Yes, son, I do. But I wasn’t aware that you knew it.
Definite Descriptions
I’ll be Murphy. You be whoever. Or is it whomever? Murphy was asleep when he had the dream. He thought it was the best place to find it. In it he was not himself, whoever that might be. He was an older man, a smarter man, not the man who took all the small contracting jobs that people never took anymore because you couldn’t make a living doing it. He made a living, albeit a meager one, but he lived, job to job, house to house, argument to argument, as most people liked the idea of someone doing the jobs they could maybe do themselves, the jobs the larger contractors simply wouldn’t do. And more often than not, the clients did not pay. At least, not happily, never promptly. A client would ask for a cedar closet and then balk at the price of the cedar paneling, choose beautiful cabinet fixtures and act surprised to find out that beauty came with a price tag. Murphy kept immaculate records and would show the clients the cost of the materials, show them that he was making no profit on the materials and even show them where they had signed off on the purchase of the materials before the materials were in fact purchased. He’d managed somehow to remain content if not happy, calm if not relaxed. His hands remained reasonably soft and he felt a small twinge of pride about that. His wife had left him a few years earlier and he’d long ago stopped dreaming about her. She walked 15 out saying something about his lack of ambition, but he didn’t feel like pursuing any understanding of her complaint; this made him laugh. He didn’t agree with her but felt no compulsion to argue. Every hour he didn’t work, he read, and at night he read himself to sleep and eagerly searched out dreams where he was someone else. In this dream he was a writer, maybe, and like all of his dreams, it was narrated.
What did he dream? You want to know. You’d like to know. He dreamed that Nat Turner was getting to tell William Styron’s story. The Confessions of Bill Styron by Nat Turner. You could write that, then follow it with The Truth about Natty by Chingachgook.
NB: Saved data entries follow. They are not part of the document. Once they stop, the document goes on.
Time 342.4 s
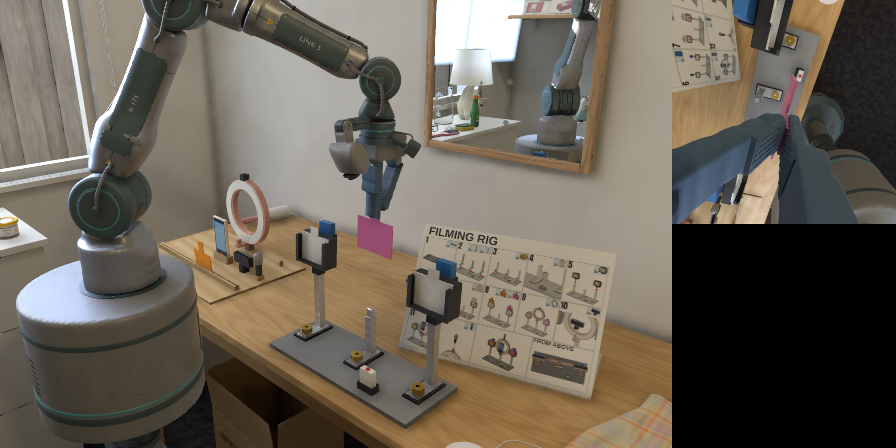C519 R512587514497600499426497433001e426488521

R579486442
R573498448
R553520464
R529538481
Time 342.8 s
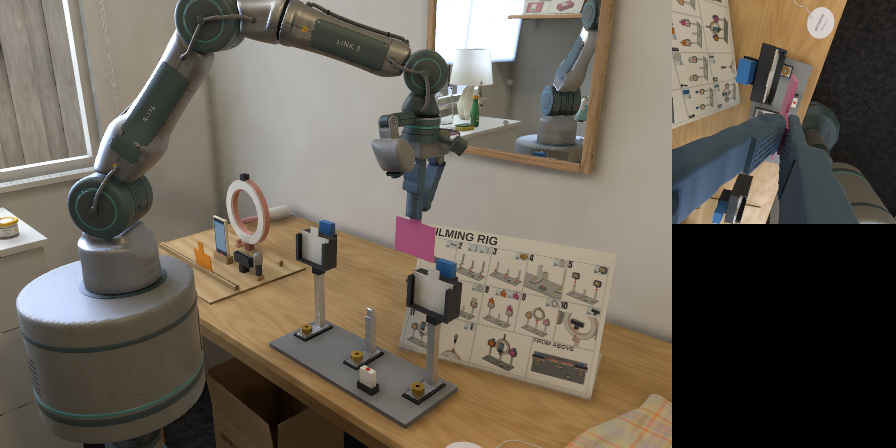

I am the darkness visible. Would that my despair might be not only my preoccupation but my occupation, that my plight might be my profit, that my station, my suffering, might be my sustenance. I am the darkness visible. Maybe the darkie visible. Certainly, I am the darkest invisible. If I could have lived for another buck-fifty years, oh what compensation might I have realized for my decades in shackles, my years of ribbon-backed bondage. The question remains whether I would be made whole by some comfort. Probably not.